Inclusive esconden el presente porque nadie en Santiago de Cuba ni en Baracoa se entera de lo que pasa en Luyanó ni en Calabazar de Sagua.

Allá no solamente desconocen al general de la Guerra de Independencia Calixto García Iñiguez sino también al general Ministro del Interior actual; y al morir los comandantes Osmany Cienfuegos y Faure Chomón casi nadie en Cuba sabía quienes fueron los occisos.

¿Qué pasó del lado de acá?: Casi lo mismo.  Al creer inicialmente los exiliados que “Aquello se caía pronto” todo era euforia, cooperación a la causa y gran interés en estar absolutamente enterados, integrados e interesados en el diario acontecer cubano.

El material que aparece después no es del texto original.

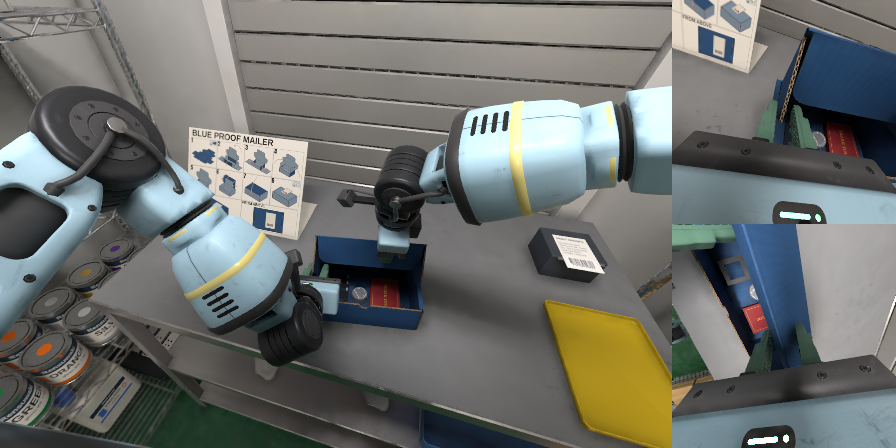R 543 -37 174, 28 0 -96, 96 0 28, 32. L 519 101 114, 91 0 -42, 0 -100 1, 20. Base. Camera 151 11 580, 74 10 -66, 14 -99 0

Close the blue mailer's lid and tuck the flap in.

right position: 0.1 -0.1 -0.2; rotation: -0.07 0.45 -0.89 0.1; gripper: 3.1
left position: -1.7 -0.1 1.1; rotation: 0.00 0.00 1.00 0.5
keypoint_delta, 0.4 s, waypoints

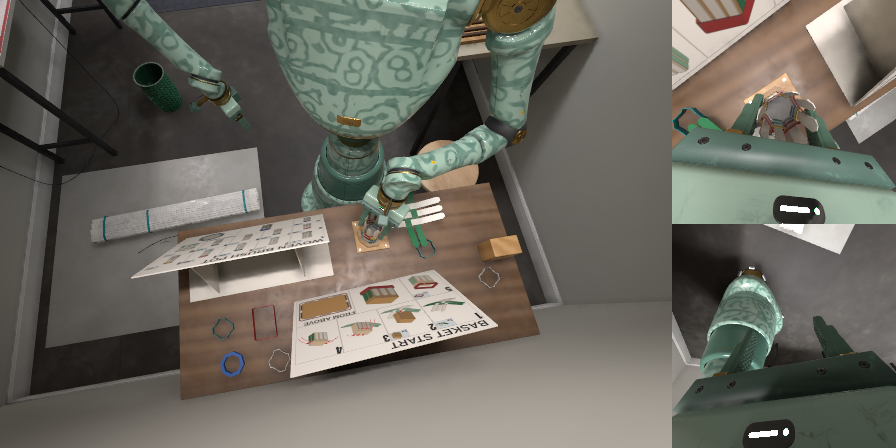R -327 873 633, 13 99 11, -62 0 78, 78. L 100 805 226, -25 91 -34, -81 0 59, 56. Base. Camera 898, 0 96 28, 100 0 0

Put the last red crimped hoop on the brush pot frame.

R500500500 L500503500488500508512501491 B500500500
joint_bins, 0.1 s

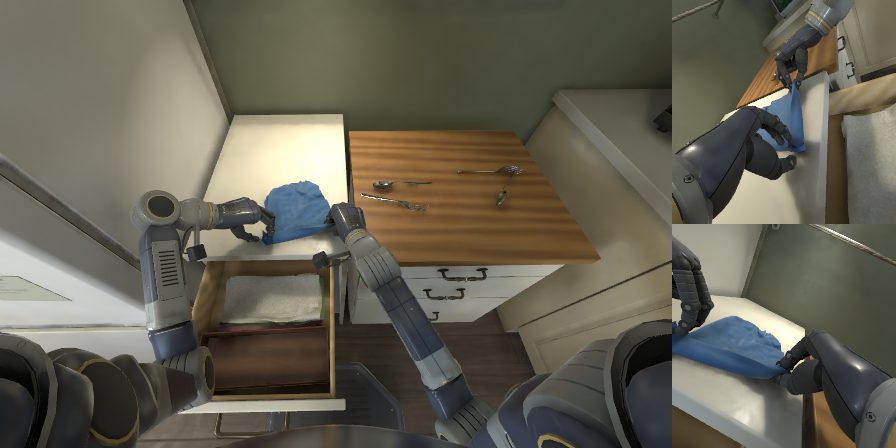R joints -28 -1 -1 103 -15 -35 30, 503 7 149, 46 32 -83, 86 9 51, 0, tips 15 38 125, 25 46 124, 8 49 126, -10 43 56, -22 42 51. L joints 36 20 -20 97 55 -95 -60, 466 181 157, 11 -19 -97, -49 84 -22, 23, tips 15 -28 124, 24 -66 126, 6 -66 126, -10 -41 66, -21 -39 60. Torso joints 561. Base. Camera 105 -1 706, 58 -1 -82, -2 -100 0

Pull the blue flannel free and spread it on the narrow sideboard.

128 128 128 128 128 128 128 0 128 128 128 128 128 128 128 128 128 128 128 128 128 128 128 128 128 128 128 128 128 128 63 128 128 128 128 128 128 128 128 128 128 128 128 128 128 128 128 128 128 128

Al llegar a la conclusión de que “Aquello iba para largo”, al dejar de ser los norteamericanos nuestros jefes y aliados, al irse la Isla depauperando materialmente, al considerar los cubanos que “Allá no irían a vivir ni a buscar centenes”, miles y miles de cubanos les volvieron las espaldas a la Isla y se desentendieron del problema por completo. Una laguna de desinterés patrio dentro de un destierro próspero y ajeno. “¡No me hablen de Cuba!” decían hasta con cierto orgullo.

Una inmensa mayoría se fue a labrar un futuro, a poner negocios, a estudiar, a lograr carreras para sus hijos, a ocuparse fervientemente de sus familias y de sus porvenires.

Entonces, ahora constantemente nos encontramos con ellos (con los de allá recién llegados aquí y con los de aquí que se han pasado 50 y pico de años ajenos a los sucesos patrios) neófitos por completo de todo lo ocurrido dentro del acontecer cubano y que no saben o no recuerdan (y esto es simplemente pequeños ejemplos entre un millón) de ¿Quién fue el periodista del New York Times Herbert Matthews, quién fue el plumífero Alfredo Guevara, quién es el traidor  Max Lesnik,  o cuando y de qué murió Jorge Mas Canosa?

Pero hubo una pequeña minoría aquí (y quiero creer que allá también) que se mantuvo interesada e integrada a la causa, pendiente de las noticias, lo mismo leyendo escritos y libros que participando beligerantemente sin enterrar el hacha de la guerra a pesar de que obviamente la guerra no existía.

Dentro de ellos un guajirito de Güines hoy convertido en “senior citizen” estuvo a la vera de los combatientes, muy cerca a los patriotas, sin perderse un solo detalle de la tragedia de su nación por 61 años.

Al ser muy pocos, al ir desapareciendo la inmensa mayoría de ellos, sobresalgo y me llaman “maestro”. Simplemente porque “En la tierra de los ciegos el tuerto es rey”.

Y yo rechazo el título profesoral, aunque estoy dispuesto 24 horas al día a impartir mis conocimientos de una materia sagrada para mi  a todo el que quiera leerme o escucharme.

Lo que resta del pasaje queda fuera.